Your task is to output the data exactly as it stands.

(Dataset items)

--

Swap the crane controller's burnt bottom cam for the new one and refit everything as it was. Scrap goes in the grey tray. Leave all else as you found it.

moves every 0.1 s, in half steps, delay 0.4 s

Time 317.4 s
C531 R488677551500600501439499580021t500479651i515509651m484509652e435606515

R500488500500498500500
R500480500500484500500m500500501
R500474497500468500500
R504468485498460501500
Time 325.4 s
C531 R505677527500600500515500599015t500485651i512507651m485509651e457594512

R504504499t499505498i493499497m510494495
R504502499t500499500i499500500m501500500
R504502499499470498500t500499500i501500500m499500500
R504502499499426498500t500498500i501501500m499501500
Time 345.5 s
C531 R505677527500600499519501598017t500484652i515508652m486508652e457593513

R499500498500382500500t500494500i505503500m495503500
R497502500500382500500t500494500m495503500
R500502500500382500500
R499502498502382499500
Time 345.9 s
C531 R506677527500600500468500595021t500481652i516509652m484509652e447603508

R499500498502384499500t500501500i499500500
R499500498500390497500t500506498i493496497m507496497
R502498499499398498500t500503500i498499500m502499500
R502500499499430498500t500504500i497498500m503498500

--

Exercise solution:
Swap the crane controller's burnt bottom cam for the new one and refit everything as it was. Scrap goes in the grey tray. Leave all else as you found it.

moves every 0.1 s, in half steps, delay 0.4 s

Time 317.4 s
C531 R488677551500600501439499580021t500479651i515509651m484509652e435606515

R500488500500498500500
R500480500500484500500m500500501
R500474497500468500500
R504468485498460501500
Time 325.4 s
C531 R505677527500600500515500599015t500485651i512507651m485509651e457594512

R504504499t499505498i493499497m510494495
R504502499t500499500i499500500m501500500
R504502499499470498500t500499500i501500500m499500500
R504502499499426498500t500498500i501501500m499501500
Time 345.5 s
C531 R505677527500600499519501598017t500484652i515508652m486508652e457593513

R499500498500382500500t500494500i505503500m495503500
R497502500500382500500t500494500m495503500
R500502500500382500500
R499502498502382499500
Time 345.9 s
C531 R506677527500600500468500595021t500481652i516509652m484509652e447603508

R499500498502384499500t500501500i499500500
R499500498500390497500t500506498i493496497m507496497
R502498499499398498500t500503500i498499500m502499500
R502500499499430498500t500504500i497498500m503498500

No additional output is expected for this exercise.